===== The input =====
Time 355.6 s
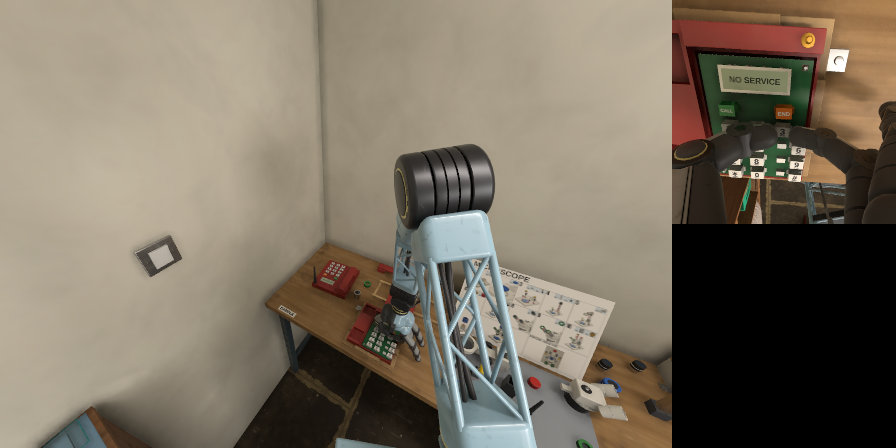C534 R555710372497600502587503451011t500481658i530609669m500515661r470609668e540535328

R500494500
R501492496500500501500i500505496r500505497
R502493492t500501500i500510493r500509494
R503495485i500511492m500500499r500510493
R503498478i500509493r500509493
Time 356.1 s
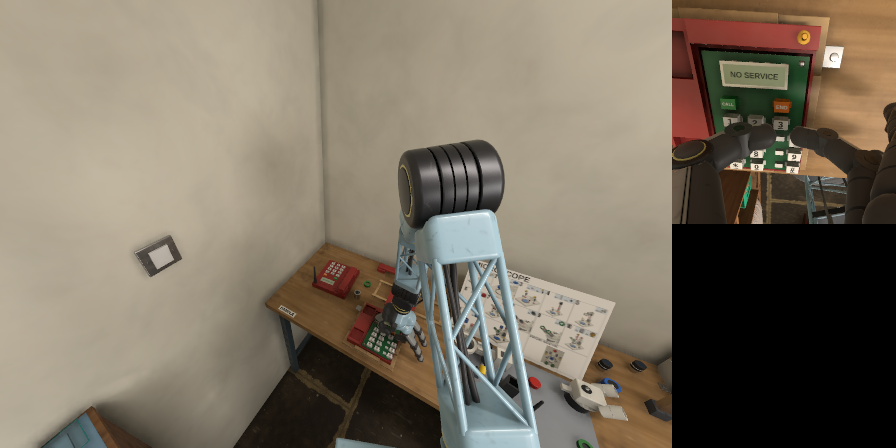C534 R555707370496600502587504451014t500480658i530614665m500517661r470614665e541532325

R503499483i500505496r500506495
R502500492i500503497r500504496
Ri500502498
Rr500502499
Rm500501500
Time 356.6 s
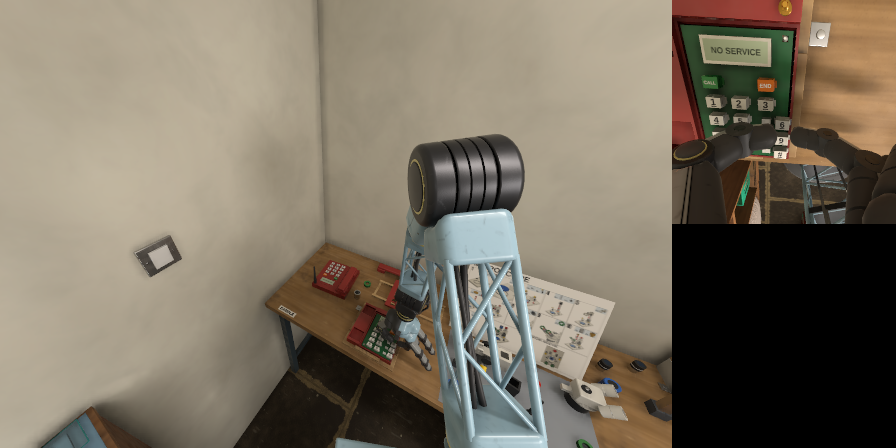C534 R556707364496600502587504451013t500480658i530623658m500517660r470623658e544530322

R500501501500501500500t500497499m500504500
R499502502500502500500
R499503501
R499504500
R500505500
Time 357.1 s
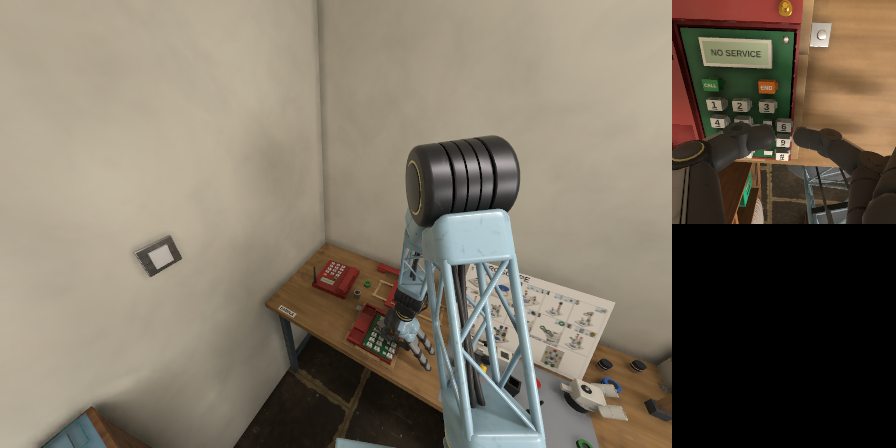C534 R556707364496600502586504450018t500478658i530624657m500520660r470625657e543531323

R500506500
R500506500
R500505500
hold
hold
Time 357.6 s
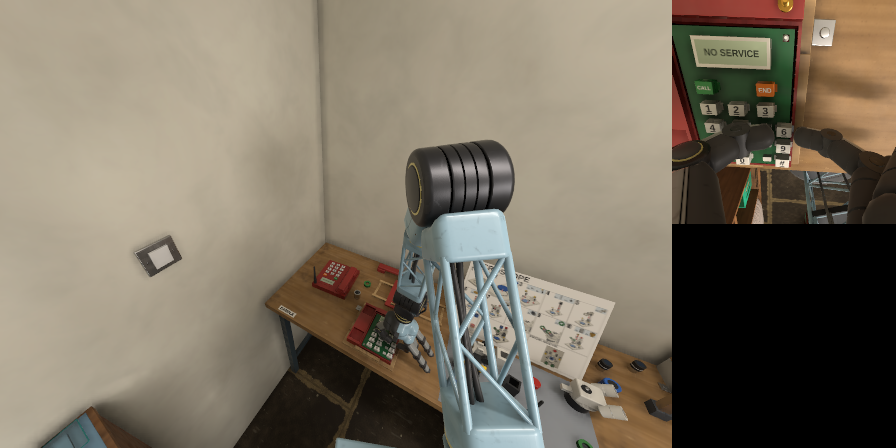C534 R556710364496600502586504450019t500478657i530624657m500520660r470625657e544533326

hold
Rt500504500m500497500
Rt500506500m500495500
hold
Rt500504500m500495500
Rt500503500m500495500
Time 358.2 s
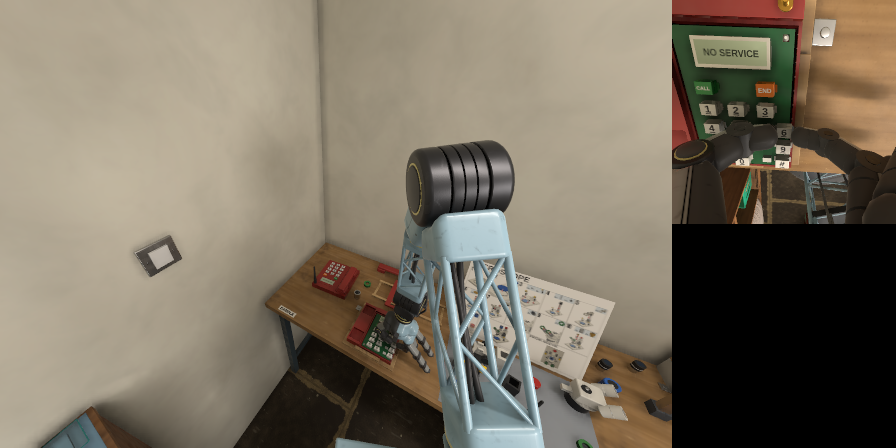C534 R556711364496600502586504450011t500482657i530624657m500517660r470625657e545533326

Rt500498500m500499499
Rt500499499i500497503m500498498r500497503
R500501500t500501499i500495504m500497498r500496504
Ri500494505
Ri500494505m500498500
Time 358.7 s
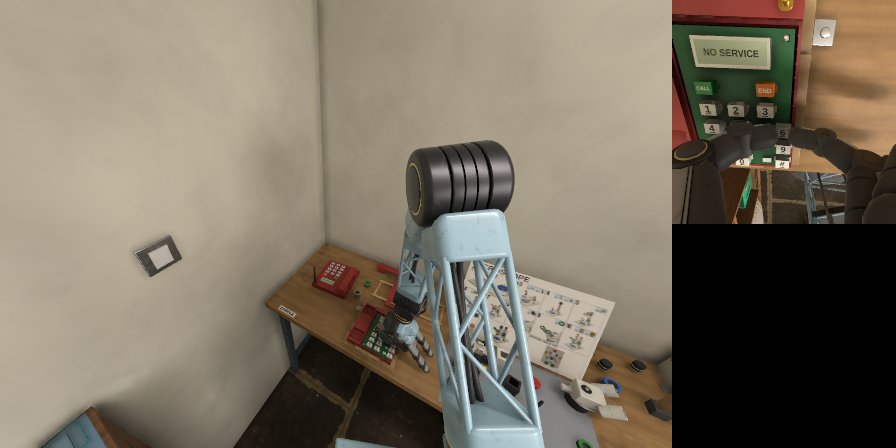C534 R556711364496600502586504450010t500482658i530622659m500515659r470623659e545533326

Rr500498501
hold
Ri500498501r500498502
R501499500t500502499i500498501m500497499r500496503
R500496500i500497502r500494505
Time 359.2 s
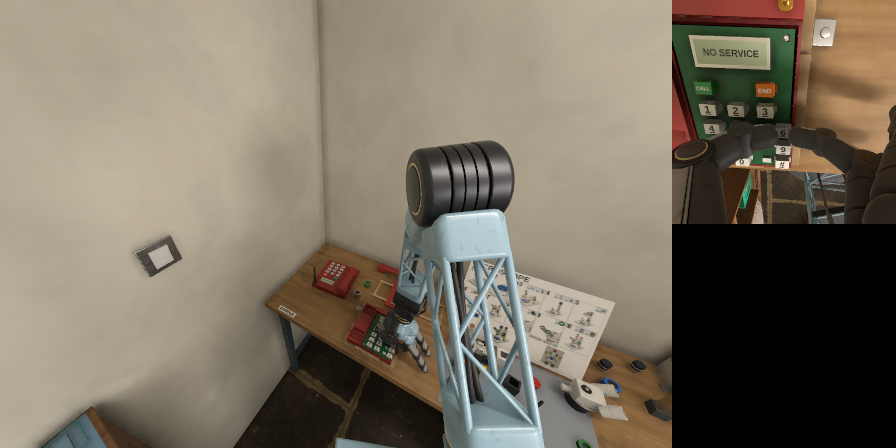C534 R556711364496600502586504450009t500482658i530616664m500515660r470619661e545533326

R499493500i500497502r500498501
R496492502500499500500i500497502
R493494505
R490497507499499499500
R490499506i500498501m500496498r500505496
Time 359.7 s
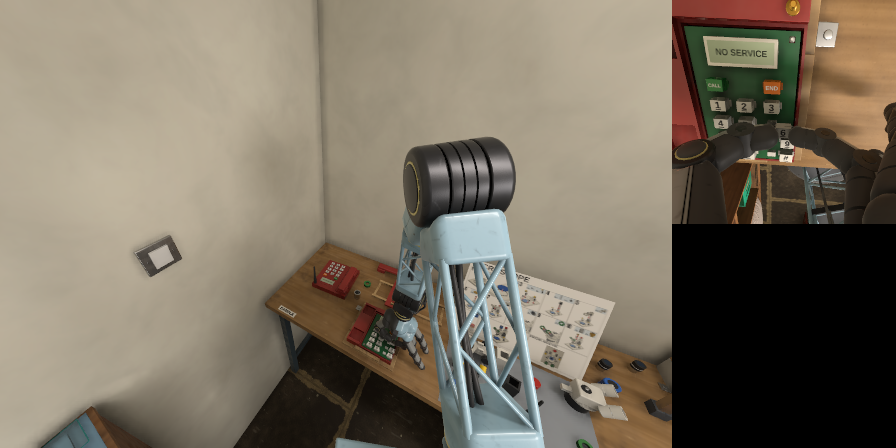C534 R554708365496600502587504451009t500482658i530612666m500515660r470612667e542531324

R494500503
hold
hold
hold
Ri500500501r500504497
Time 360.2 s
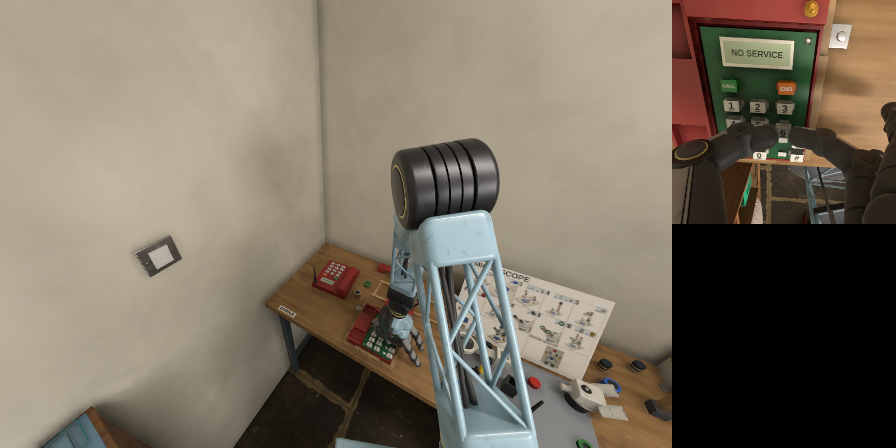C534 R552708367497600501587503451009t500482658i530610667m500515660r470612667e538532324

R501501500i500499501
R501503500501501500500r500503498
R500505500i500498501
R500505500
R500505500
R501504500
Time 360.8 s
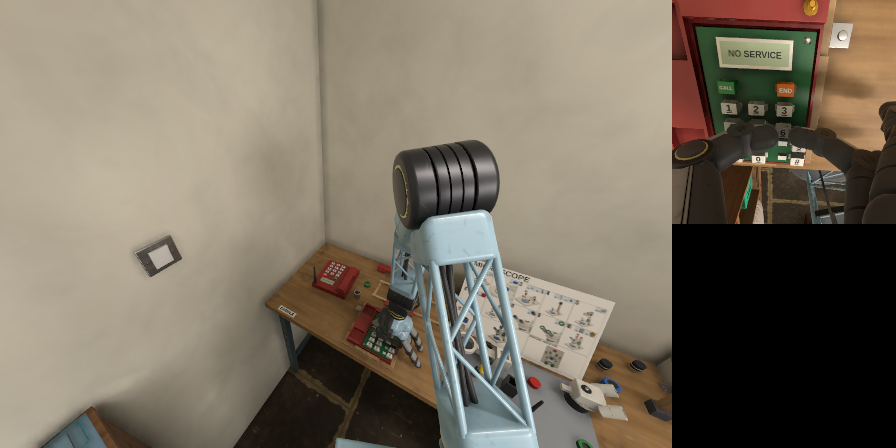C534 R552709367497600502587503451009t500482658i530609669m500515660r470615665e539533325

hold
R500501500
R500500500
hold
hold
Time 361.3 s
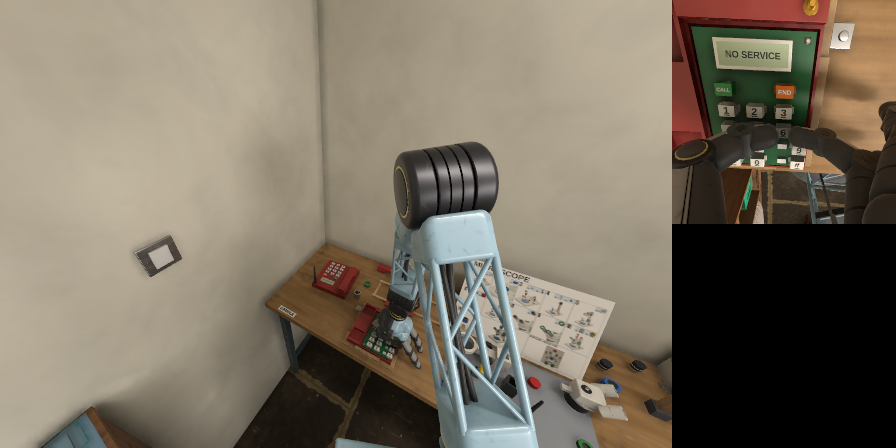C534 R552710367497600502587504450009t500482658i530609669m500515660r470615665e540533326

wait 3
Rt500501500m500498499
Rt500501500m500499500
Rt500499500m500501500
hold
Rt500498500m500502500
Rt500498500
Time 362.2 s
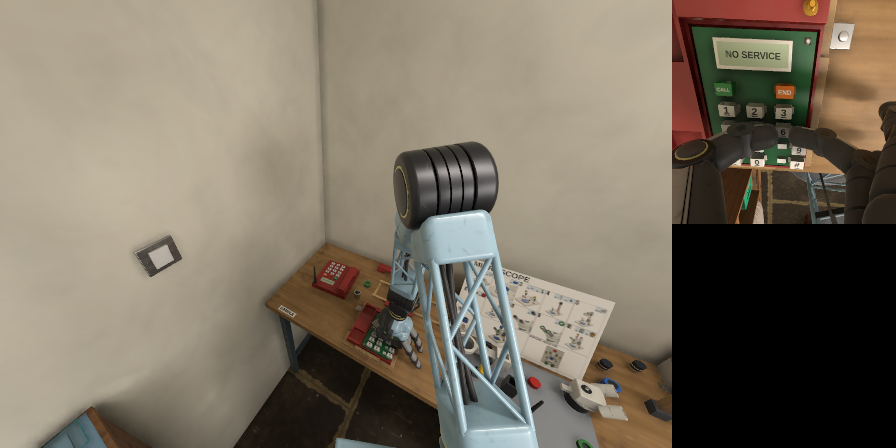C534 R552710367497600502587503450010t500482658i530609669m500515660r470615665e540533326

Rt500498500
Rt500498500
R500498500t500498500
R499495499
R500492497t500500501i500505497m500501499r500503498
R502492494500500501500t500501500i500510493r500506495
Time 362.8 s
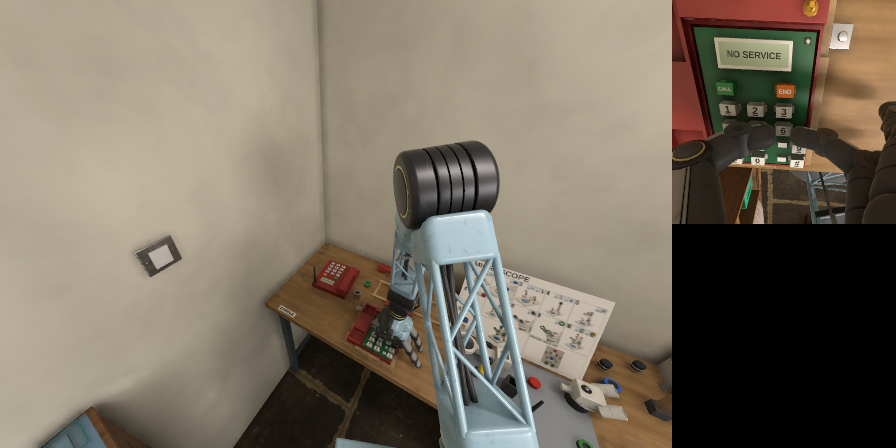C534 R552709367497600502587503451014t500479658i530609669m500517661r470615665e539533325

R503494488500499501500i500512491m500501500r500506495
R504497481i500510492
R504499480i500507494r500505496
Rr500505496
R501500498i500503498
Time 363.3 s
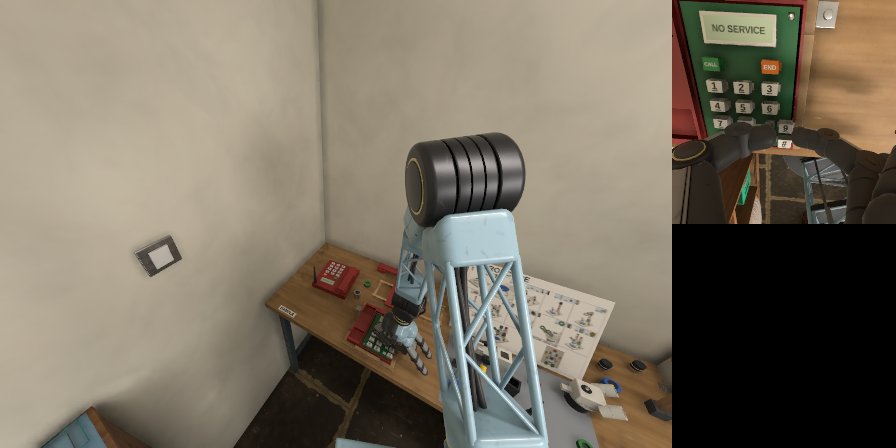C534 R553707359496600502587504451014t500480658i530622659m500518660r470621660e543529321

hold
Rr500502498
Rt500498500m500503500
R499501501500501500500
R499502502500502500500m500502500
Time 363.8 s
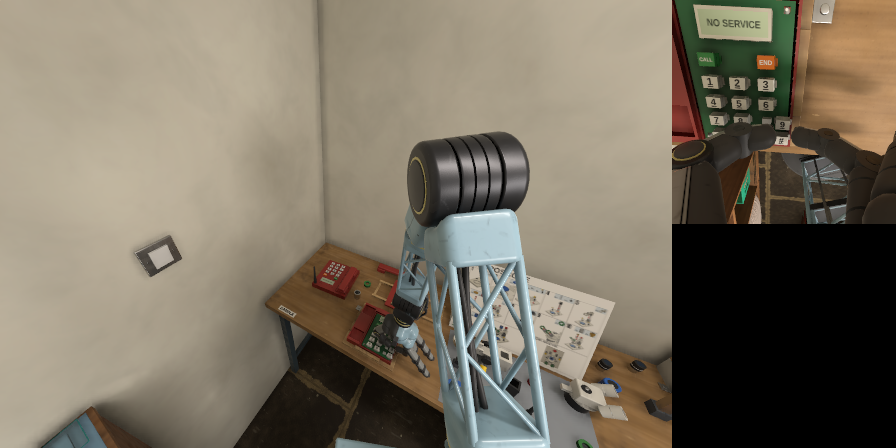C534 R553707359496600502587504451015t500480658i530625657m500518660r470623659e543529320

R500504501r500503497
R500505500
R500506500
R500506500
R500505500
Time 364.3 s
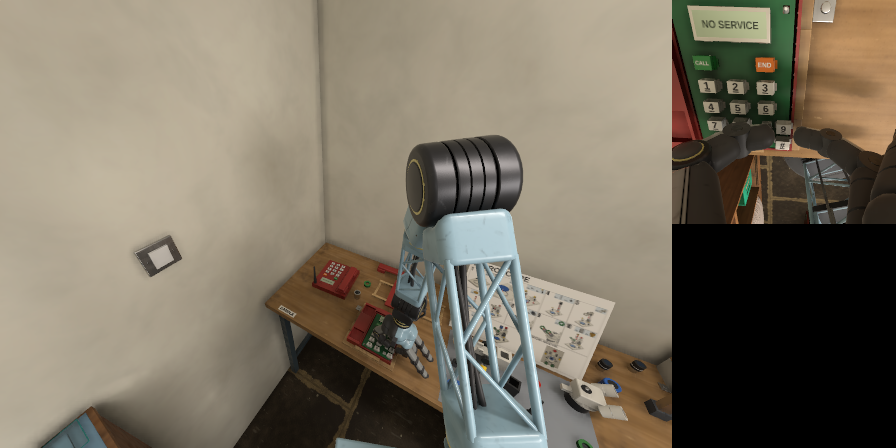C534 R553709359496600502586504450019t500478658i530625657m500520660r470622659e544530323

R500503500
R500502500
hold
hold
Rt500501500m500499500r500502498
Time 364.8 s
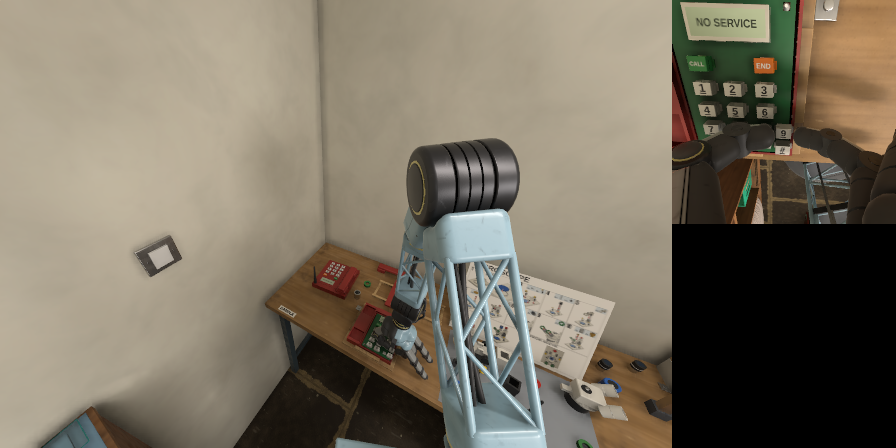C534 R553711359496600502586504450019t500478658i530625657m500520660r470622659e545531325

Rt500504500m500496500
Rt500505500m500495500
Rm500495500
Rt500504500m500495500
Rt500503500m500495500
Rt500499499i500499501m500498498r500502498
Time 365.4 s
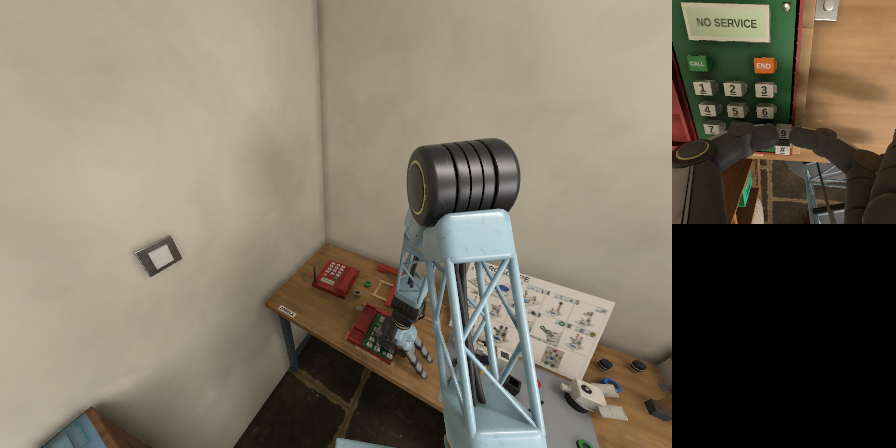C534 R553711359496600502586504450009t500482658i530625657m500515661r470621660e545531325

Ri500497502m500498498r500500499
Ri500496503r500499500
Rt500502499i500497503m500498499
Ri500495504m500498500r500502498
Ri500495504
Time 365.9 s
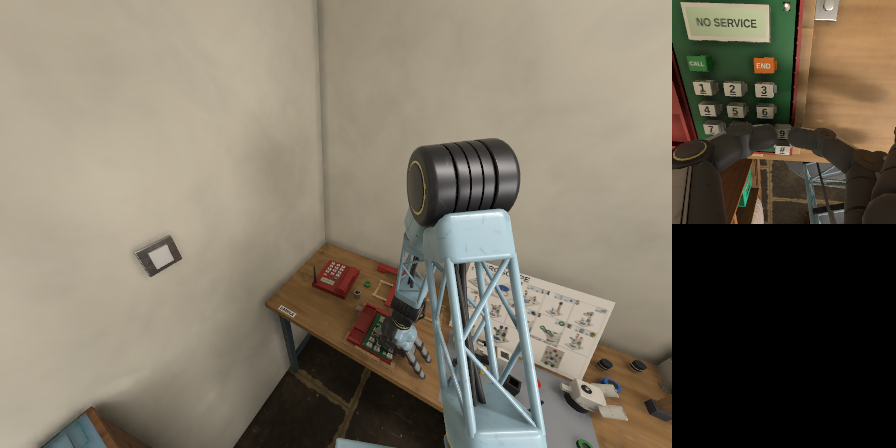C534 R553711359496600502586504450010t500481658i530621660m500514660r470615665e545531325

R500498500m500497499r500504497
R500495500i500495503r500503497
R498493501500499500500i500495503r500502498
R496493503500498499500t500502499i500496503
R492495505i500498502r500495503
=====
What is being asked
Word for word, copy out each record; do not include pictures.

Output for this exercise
Time 355.6 s
C534 R555710372497600502587503451011t500481658i530609669m500515661r470609668e540535328

R500494500
R501492496500500501500i500505496r500505497
R502493492t500501500i500510493r500509494
R503495485i500511492m500500499r500510493
R503498478i500509493r500509493
Time 356.1 s
C534 R555707370496600502587504451014t500480658i530614665m500517661r470614665e541532325

R503499483i500505496r500506495
R502500492i500503497r500504496
Ri500502498
Rr500502499
Rm500501500
Time 356.6 s
C534 R556707364496600502587504451013t500480658i530623658m500517660r470623658e544530322

R500501501500501500500t500497499m500504500
R499502502500502500500
R499503501
R499504500
R500505500
Time 357.1 s
C534 R556707364496600502586504450018t500478658i530624657m500520660r470625657e543531323

R500506500
R500506500
R500505500
hold
hold
Time 357.6 s
C534 R556710364496600502586504450019t500478657i530624657m500520660r470625657e544533326

hold
Rt500504500m500497500
Rt500506500m500495500
hold
Rt500504500m500495500
Rt500503500m500495500
Time 358.2 s
C534 R556711364496600502586504450011t500482657i530624657m500517660r470625657e545533326

Rt500498500m500499499
Rt500499499i500497503m500498498r500497503
R500501500t500501499i500495504m500497498r500496504
Ri500494505
Ri500494505m500498500
Time 358.7 s
C534 R556711364496600502586504450010t500482658i530622659m500515659r470623659e545533326

Rr500498501
hold
Ri500498501r500498502
R501499500t500502499i500498501m500497499r500496503
R500496500i500497502r500494505
Time 359.2 s
C534 R556711364496600502586504450009t500482658i530616664m500515660r470619661e545533326

R499493500i500497502r500498501
R496492502500499500500i500497502
R493494505
R490497507499499499500
R490499506i500498501m500496498r500505496
Time 359.7 s
C534 R554708365496600502587504451009t500482658i530612666m500515660r470612667e542531324

R494500503
hold
hold
hold
Ri500500501r500504497
Time 360.2 s
C534 R552708367497600501587503451009t500482658i530610667m500515660r470612667e538532324

R501501500i500499501
R501503500501501500500r500503498
R500505500i500498501
R500505500
R500505500
R501504500
Time 360.8 s
C534 R552709367497600502587503451009t500482658i530609669m500515660r470615665e539533325

hold
R500501500
R500500500
hold
hold
Time 361.3 s
C534 R552710367497600502587504450009t500482658i530609669m500515660r470615665e540533326

wait 3
Rt500501500m500498499
Rt500501500m500499500
Rt500499500m500501500
hold
Rt500498500m500502500
Rt500498500
Time 362.2 s
C534 R552710367497600502587503450010t500482658i530609669m500515660r470615665e540533326

Rt500498500
Rt500498500
R500498500t500498500
R499495499
R500492497t500500501i500505497m500501499r500503498
R502492494500500501500t500501500i500510493r500506495
Time 362.8 s
C534 R552709367497600502587503451014t500479658i530609669m500517661r470615665e539533325

R503494488500499501500i500512491m500501500r500506495
R504497481i500510492
R504499480i500507494r500505496
Rr500505496
R501500498i500503498
Time 363.3 s
C534 R553707359496600502587504451014t500480658i530622659m500518660r470621660e543529321

hold
Rr500502498
Rt500498500m500503500
R499501501500501500500
R499502502500502500500m500502500
Time 363.8 s
C534 R553707359496600502587504451015t500480658i530625657m500518660r470623659e543529320

R500504501r500503497
R500505500
R500506500
R500506500
R500505500
Time 364.3 s
C534 R553709359496600502586504450019t500478658i530625657m500520660r470622659e544530323

R500503500
R500502500
hold
hold
Rt500501500m500499500r500502498
Time 364.8 s
C534 R553711359496600502586504450019t500478658i530625657m500520660r470622659e545531325

Rt500504500m500496500
Rt500505500m500495500
Rm500495500
Rt500504500m500495500
Rt500503500m500495500
Rt500499499i500499501m500498498r500502498
Time 365.4 s
C534 R553711359496600502586504450009t500482658i530625657m500515661r470621660e545531325

Ri500497502m500498498r500500499
Ri500496503r500499500
Rt500502499i500497503m500498499
Ri500495504m500498500r500502498
Ri500495504
Time 365.9 s
C534 R553711359496600502586504450010t500481658i530621660m500514660r470615665e545531325

R500498500m500497499r500504497
R500495500i500495503r500503497
R498493501500499500500i500495503r500502498
R496493503500498499500t500502499i500496503
R492495505i500498502r500495503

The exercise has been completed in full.